A judge recently rejected an application by the Official Solicitor for a London borough to pay its costs in proceedings under Section 21A of the Mental Capacity Act 2005. The Court of Protection team at 39 Essex Chambers analyse the judgment.
The case of BP v LB Harrow  EWCOP 20 was a s.21A MCA 2005 application made on behalf of “P” who objected to being in a care home. He wanted to return to the family home, where his wife lived. His family were opposed to his return home but declined to become parties to the application or to make any formal statement to the Court.
On behalf of BP, the Official Solicitor eventually sought a trial period at home: this was on the basis that a standard authorisation had imposed a condition that such a trial be conducted but the condition had not been complied with and because BP wanted to return home.
The local authority consistently opposed a trial at home, until the morning of the first day of the 2-day final hearing. The local authority had maintained that opposition at a round table meeting in August 2018.

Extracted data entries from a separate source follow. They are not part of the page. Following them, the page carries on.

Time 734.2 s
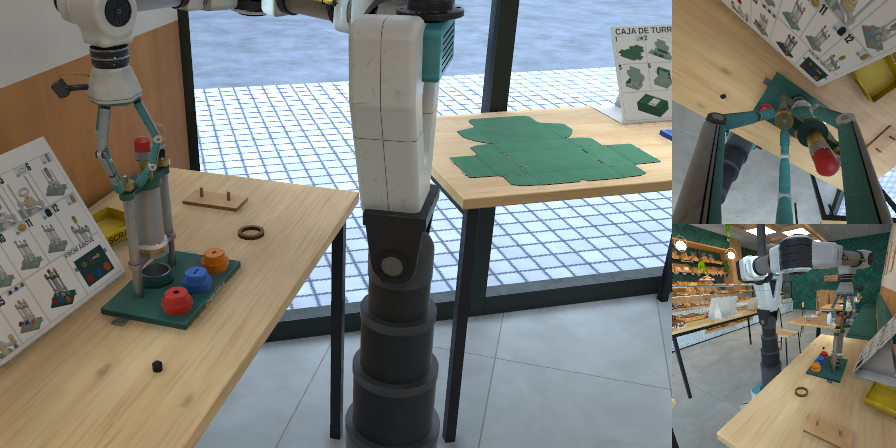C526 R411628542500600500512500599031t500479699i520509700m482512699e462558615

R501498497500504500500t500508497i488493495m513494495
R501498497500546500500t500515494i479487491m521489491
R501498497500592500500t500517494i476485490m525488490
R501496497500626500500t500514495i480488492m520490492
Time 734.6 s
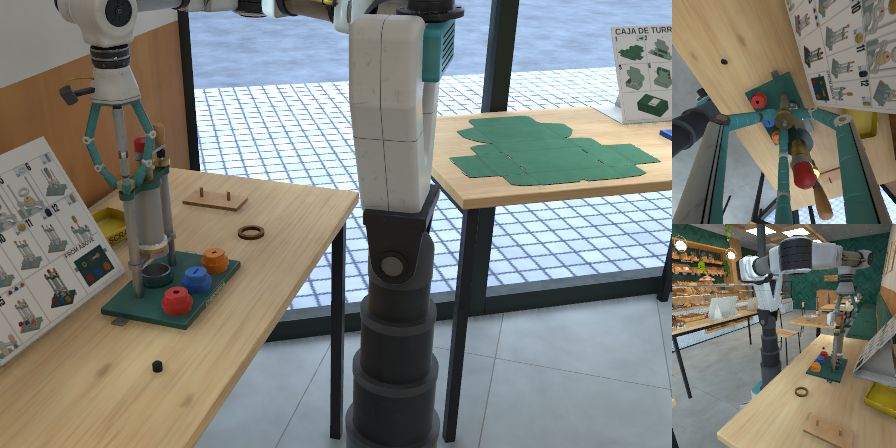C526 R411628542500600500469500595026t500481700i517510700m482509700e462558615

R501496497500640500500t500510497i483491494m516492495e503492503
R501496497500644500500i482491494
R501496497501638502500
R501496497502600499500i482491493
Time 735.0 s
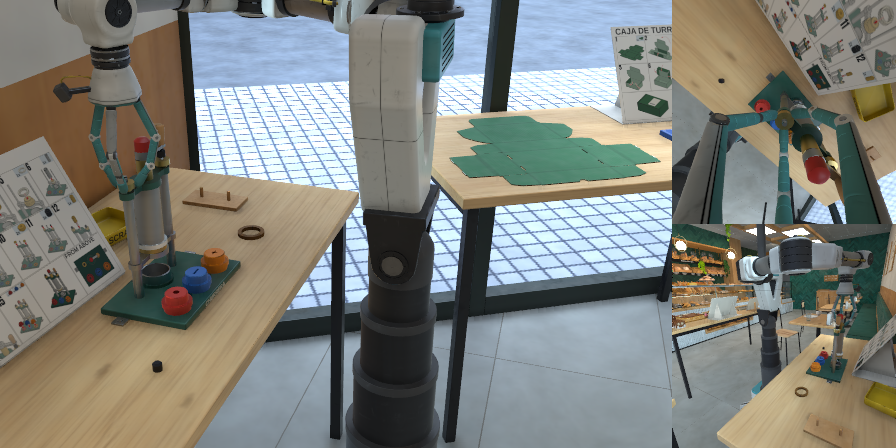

As a result of the local authority’s offer of a trial period at home, the final hearing was adjourned, the trial at home took place, and it resulted in P being returned to the care home within a relatively short time. Final orders were agreed that it was in P’s best interests to remain at the care home. On behalf of BP, the Official Solicitor sought an order that the local authority pay the costs of the final hearing claimed in the region of just over £10,000 excluding VAT.
The Judge held that there had been no new information and no change of position between the local authority’s refusal to agree to a trial period at home during the round table meeting three weeks before the hearing, and their offer to facilitate a trial period at home on the morning of the first day of the trial.
DJ Ellington’s approach to the costs application was to conclude that the conduct of the local authority did not to the necessary degree “represent a blatant disregard of the processes of the Act and the Respondent’s obligation to respect BP’s rights under ECHR as in [Manchester City Council v. G, E and F  EWHC 3385]” (paragraph 40). She therefore made no order as to costs, although she noted that breach of a condition of a standard authorisation would be relevant pre-action conduct for the purposes of CoP Procedure Rules 19.5(2) in relation to costs:
…the standard authorisation granted in November 2017 was subject to a condition that the Managing Authority was to work with social services and BP’s family to arrange trial periods at home. No trial period at home was arranged. This would be relevant pre-action conduct for the purposes of Rule 19.5 (2).
The decision not to award costs against the local authority is somewhat surprising. The judge had pointed out during the judgment that the January 2019 hearing was the second two day hearing in this matter which had not been effective. Thus the court had allocated four days of court time to this case which had not been used. Given the pressure on the Court of Protection, there is a real need for parties to come to early decisions about cases that can be compromised so as to free the courts up for those cases that need judicial intervention. There will of course always be those cases which cannot be compromised until the last minute because new evidence/information is still emerging, but this was not such a case. The local authority appears to have simply changed its mind at the very last minute.
It seems to us that the Court could have come to the opposite conclusion on the facts of this case given the duty on the court to give effect to the overriding objective (see COP Rules 2017 rule 1.1 which includes dealing with cases justly and at proportionate costs which means saving expense and allotting to each case the appropriate share of the court’s resources having regard to the need to allot resources to other cases).